2. Since f(a)<>0, we can have f(a)>0 or f(a)<0. I will assume the first case (the other one is similar).
   Since f(x) is differentiable at a, f(x) must be continuous at a. Since f(a)>0, that means that there is some small neighborhood around a where f(x)>0 as well. In other words, there will be some "delta" such that "x in (a-delta,a+delta)" implies f(x)>0. In this neighborhood, |f(x)|=f(x) then! Since the derivative at a only depends on the behaviour of f(x) in this neighborhood, we can guarantee that the derivative of |f(x)| there is the same as f'(x); in particular, |f| is differentiable at a.
   (If f(a)<0, then |f(x)|=-f(x) in that neighborhood, and then the derivative of |f| is -f'(x) there)

3. We need something whose DERIVATIVE has no roots... Since f(x) has odd degree, I expect f'(x) to have even degree.... So, why not try something like f'(x)=A.x^(2n)+B with A and B positive? Yes, that should do! So f(x)=x^(2n+1)+x is one family of possibilities -- it has odd degree, and, since its derivative f'(x)=(2n+1)x^(2n)+1 clearly has no roots (it is always positive), we can say that f(x) has no critical points.

4. If f(x) had two roots a and b in [0,1], by Rolle (of the MVT) we would have some c between a and b such that f'(c)=(f(b)-f(a))/(b-a)=0. But, look: f'(x)=3x^2-3, whose only roots are x=1 and x=-1. None of them can be c (since 0<a<c<b<1). By contradiction, there cannot be such a pair of roots (a,b).

5. No. When taking a lower(or upper) sum, you take a partition 0=x0<x1<x2<...<xn=1. Well, ANY interval (xi,x_(i+1)) will have an irrational number in it, so the minimum of f(x) in ANY of the intervals is 0, and the corresponding Riemann sum is 0.
   Similarly, all intervals contain rational number where f=1, so the maximum of f(x) in ANY of those intervals is 1, and the Riemann Sum will be SUM(x(i+1)-x(i)).1=SUM(x(i+1)-x(i))=Total Length=1-0=1. Since all upper sums are 1 and all lower sums are 0, theintegral does not exist.

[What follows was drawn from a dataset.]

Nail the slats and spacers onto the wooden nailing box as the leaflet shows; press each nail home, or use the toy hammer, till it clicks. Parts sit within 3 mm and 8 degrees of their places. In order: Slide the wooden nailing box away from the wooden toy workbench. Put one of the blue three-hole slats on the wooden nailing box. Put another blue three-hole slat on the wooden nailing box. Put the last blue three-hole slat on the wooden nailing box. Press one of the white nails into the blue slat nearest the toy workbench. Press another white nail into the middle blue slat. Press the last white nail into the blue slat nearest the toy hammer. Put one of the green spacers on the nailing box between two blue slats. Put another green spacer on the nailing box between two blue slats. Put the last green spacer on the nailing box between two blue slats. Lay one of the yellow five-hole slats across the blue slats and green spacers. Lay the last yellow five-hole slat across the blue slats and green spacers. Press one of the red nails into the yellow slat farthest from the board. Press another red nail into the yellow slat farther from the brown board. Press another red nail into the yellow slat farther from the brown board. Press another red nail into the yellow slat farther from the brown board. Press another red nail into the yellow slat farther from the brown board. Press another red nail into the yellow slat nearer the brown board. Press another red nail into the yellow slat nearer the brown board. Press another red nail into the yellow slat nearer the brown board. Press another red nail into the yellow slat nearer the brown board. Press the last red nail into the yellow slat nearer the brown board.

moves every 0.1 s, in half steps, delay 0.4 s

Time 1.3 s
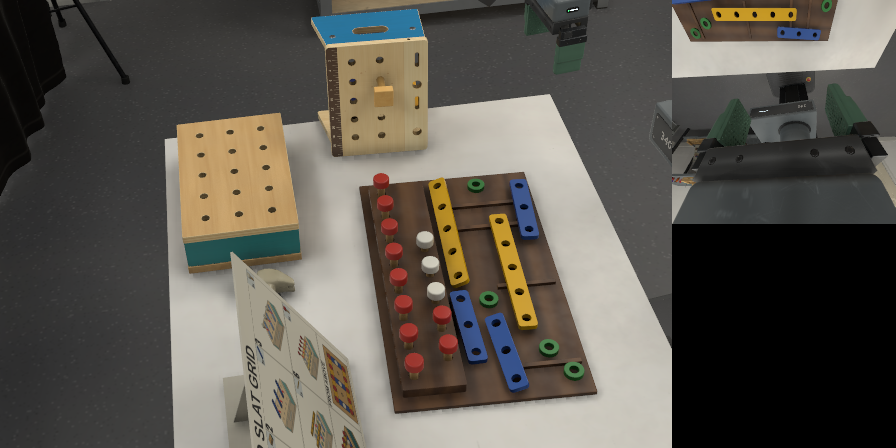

6. "Piecewise Constant" means that there is a partition a=t0<t1<t2<...<tn=b such that f(t) is constant in each interval of the form (ti,t(i+1)). But then h(t)=kf(t) will be also constant at each of those intervals, so h(t) is also piecewise constant.
   Now, write f_i for the value of f(t) when t is between ti and t(i+1). Both the lower and upper sums associated to this partition are SUM (fi . (t(i+1)-t_i)), which must then be the integral of f(t) over [a,b]. The corresponding lower and upper sums for h(t) are both SUM (kfi.(t(i+1)-t_i)), which happens to be exactly k times the corresponding sum for f. Therefore, Int [a,b] h(t) dt = k Int [a,b] f(t) dt.

7. Pick the maximum of those n numbers, say, x_M (I hope it is considered clear that such maximum exists for finite sets). Since it is the maximum, it is an upper bound, that is, x_i <=x_M for all i=1,2,3,...,n. If you take anything below x_M, you DO NOT have an upper bound for S (since x_M will be above this number, and x_M is in S). So x_M is the lowest upper bound, that is, the supremum. A similar argument shows that the minimum of those n numbers is the infimum.

I would be no help here. I had to retake pre-cal twice and when I finally passed I got a C and that was barely. Still though it was the happiest damn C of my college career. This was with hours spent in the tutor labs too lol. Calculus just did not click with me.